Conley got the first tip from a school bus driver who knew how much diesel her Blue Bird used, and how much the school said she used. The same driver suggested that he talk to a lady who worked in the high school cafeteria, about food costs. The anecdotal information had been confusing, but suggestive. Then Conley stole a confidential school budget document that made it all perfectly clear.
He was thinking about the document as he puffed along Highway A, going west out of Trippton, the night after the school board meeting. He’d started running every night, because it was one thing he’d once done well. He was now twenty pounds overweight, but had been forty pounds overweight at his forty-fifth birthday. The discovery of the school board embezzlement had stirred some of the original journalistic vinegar in Conley’s veins. He’d stopped drinking, mostly, and didn’t do speed more than twice a week. His weight was down, his brain was clearer.
He was even thinking that after he broke the school story, and moved to a bigger paper, he might actually start looking for something with tits. So his life was changing for the better. His biggest current problem would be explaining how he got the detailed budgetary information.

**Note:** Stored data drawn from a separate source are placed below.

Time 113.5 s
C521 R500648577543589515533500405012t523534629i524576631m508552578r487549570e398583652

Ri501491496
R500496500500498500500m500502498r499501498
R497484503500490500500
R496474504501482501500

He didn’t cover the school board himself; the paper’s editor, Viking Laughton, did that. And the bare fact was, he’d broken into the school finance office on several weekend nights, cracked the finance officer’s computer, and had taken photographs of the computer screens over fifteen nerve-racking hours.
It had taken him the best part of six months, and two more break-ins, to winkle out all the details. He’d then confided the findings to Viking “Vike” Laughton, the fat man who owned the newspaper.

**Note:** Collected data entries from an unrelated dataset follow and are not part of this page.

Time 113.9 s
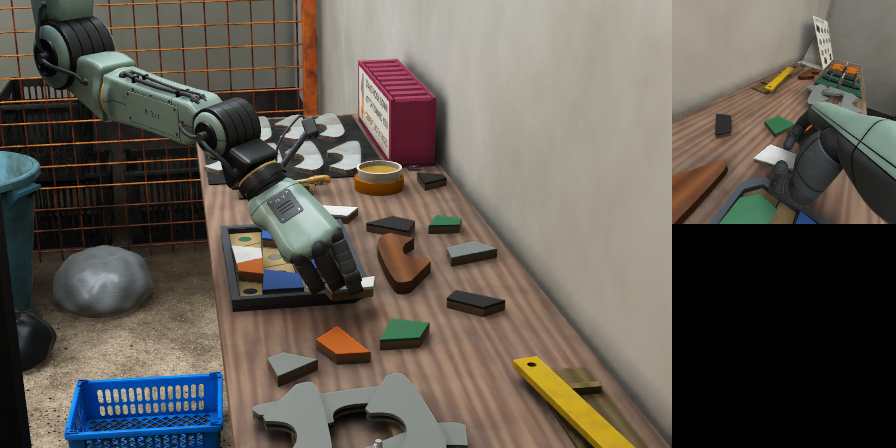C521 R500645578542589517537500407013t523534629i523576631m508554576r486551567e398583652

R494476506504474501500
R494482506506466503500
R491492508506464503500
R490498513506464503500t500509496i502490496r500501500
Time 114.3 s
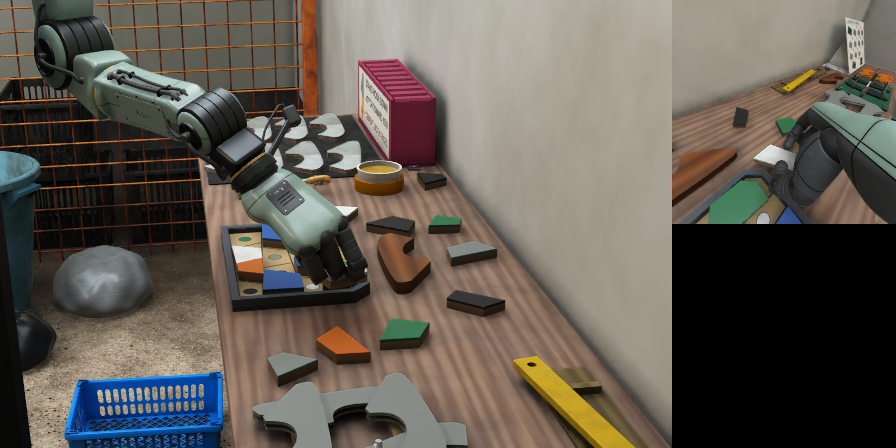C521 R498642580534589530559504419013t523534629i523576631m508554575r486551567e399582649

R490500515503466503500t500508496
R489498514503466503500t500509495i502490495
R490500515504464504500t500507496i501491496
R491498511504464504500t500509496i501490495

Vike had been astonished: “I never saw it in them. They must be taking out a hundred thousand dollars a year, each of them.”
“Something like that,” Conley agreed.
Vike told him to keep it all top secret. “This here’s a Pulitzer Prize, boy, if we play it just right,” he said, slapping his hands on printouts of the budget documents.
Vike suggested Jennifer Houser as the one likeliest to turn on the others—he’d been covering the school board himself, for years, and was familiar with all the members.
Conley had finally gotten to Houser just that afternoon.